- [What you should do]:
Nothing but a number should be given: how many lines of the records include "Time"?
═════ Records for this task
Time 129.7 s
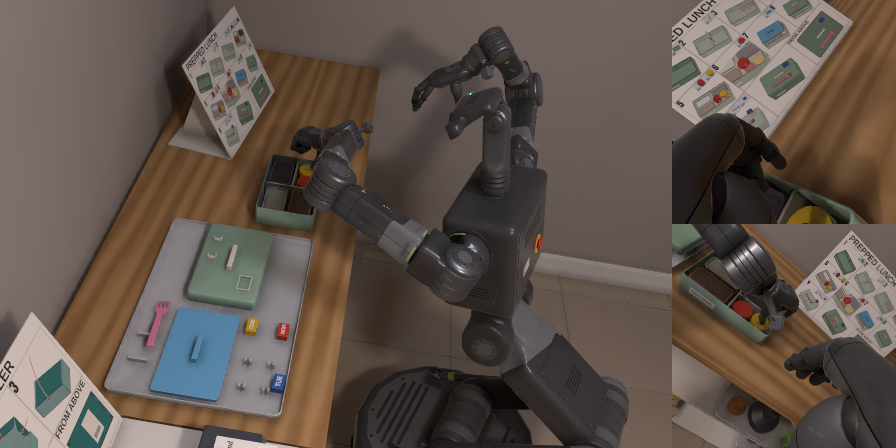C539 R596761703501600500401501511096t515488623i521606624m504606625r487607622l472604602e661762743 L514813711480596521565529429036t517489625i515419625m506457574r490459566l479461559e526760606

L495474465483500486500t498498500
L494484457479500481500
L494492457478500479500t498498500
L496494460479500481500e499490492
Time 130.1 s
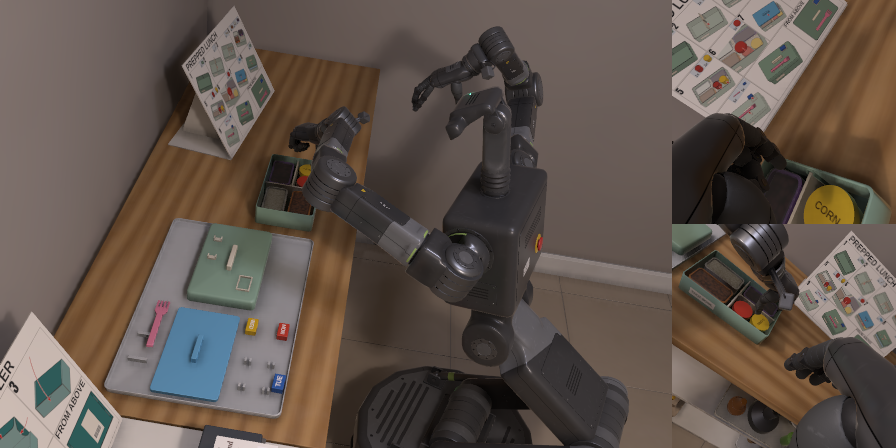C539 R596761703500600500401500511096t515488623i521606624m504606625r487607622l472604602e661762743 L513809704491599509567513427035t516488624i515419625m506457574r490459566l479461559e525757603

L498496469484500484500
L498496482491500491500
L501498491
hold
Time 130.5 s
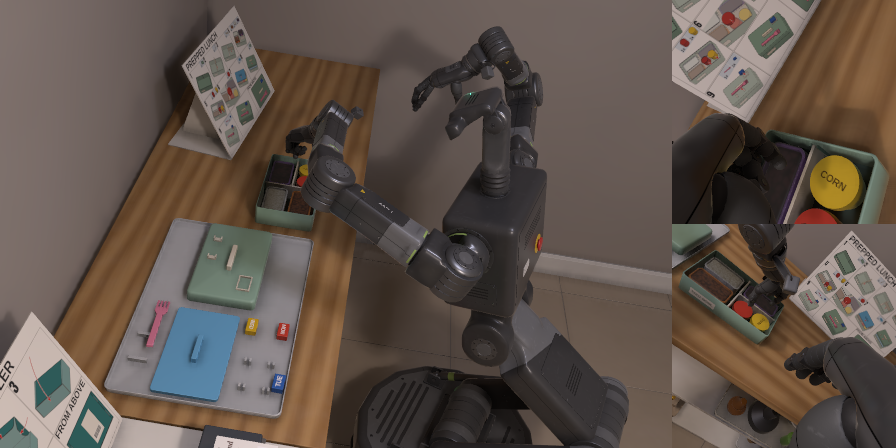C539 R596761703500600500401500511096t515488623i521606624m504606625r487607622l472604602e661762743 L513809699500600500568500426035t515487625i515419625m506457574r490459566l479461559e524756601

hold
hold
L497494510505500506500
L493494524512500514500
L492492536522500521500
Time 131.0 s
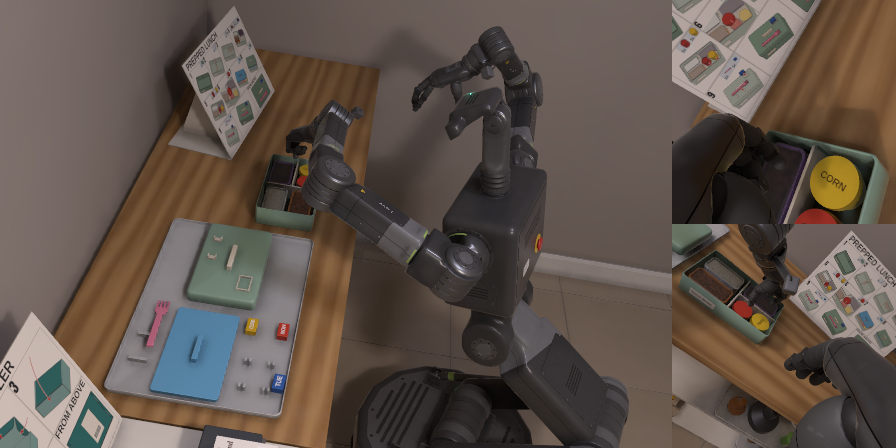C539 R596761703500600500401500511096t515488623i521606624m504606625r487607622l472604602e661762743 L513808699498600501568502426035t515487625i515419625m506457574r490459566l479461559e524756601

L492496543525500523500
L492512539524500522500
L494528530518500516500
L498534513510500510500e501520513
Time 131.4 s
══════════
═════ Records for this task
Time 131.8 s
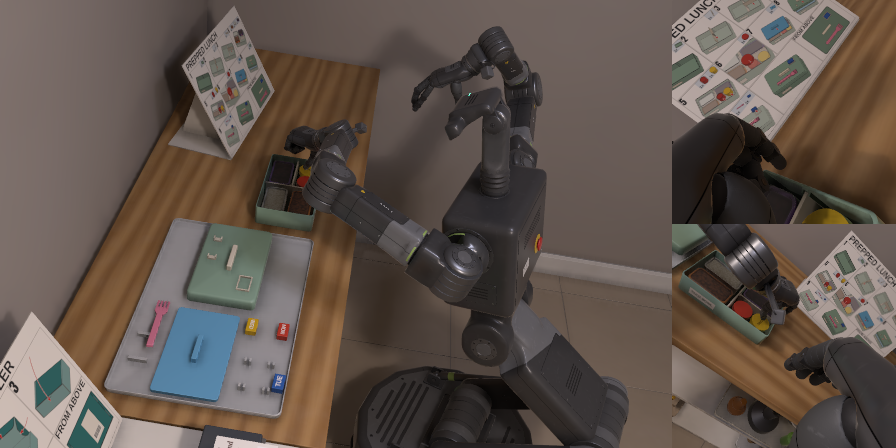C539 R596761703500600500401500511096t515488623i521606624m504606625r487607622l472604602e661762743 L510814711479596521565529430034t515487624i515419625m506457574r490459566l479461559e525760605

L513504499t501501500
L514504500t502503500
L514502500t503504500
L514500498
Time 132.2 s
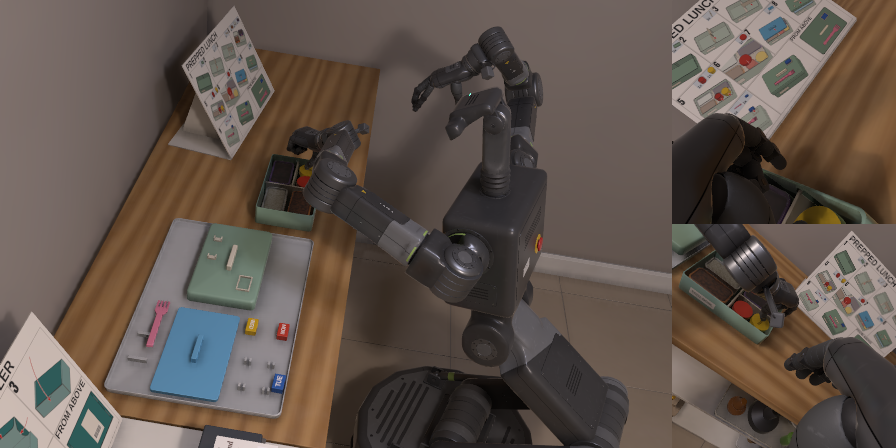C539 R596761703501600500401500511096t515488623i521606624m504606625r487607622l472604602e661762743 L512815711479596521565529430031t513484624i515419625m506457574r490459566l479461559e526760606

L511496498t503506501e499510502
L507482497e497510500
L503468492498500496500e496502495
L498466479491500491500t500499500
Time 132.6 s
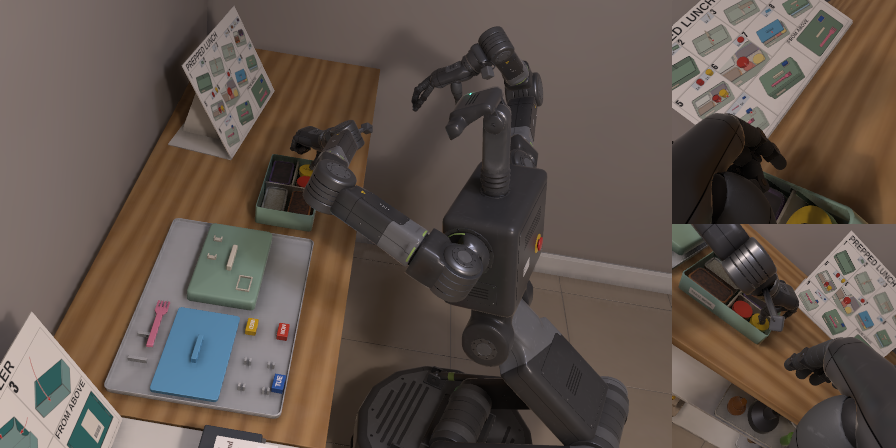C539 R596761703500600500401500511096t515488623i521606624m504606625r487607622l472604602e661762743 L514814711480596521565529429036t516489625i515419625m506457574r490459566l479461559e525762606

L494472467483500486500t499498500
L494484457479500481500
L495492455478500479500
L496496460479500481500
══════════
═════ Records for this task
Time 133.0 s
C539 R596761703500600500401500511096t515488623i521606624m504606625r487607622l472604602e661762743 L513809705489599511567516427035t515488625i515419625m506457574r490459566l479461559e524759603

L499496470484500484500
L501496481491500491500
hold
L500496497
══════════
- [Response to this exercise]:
9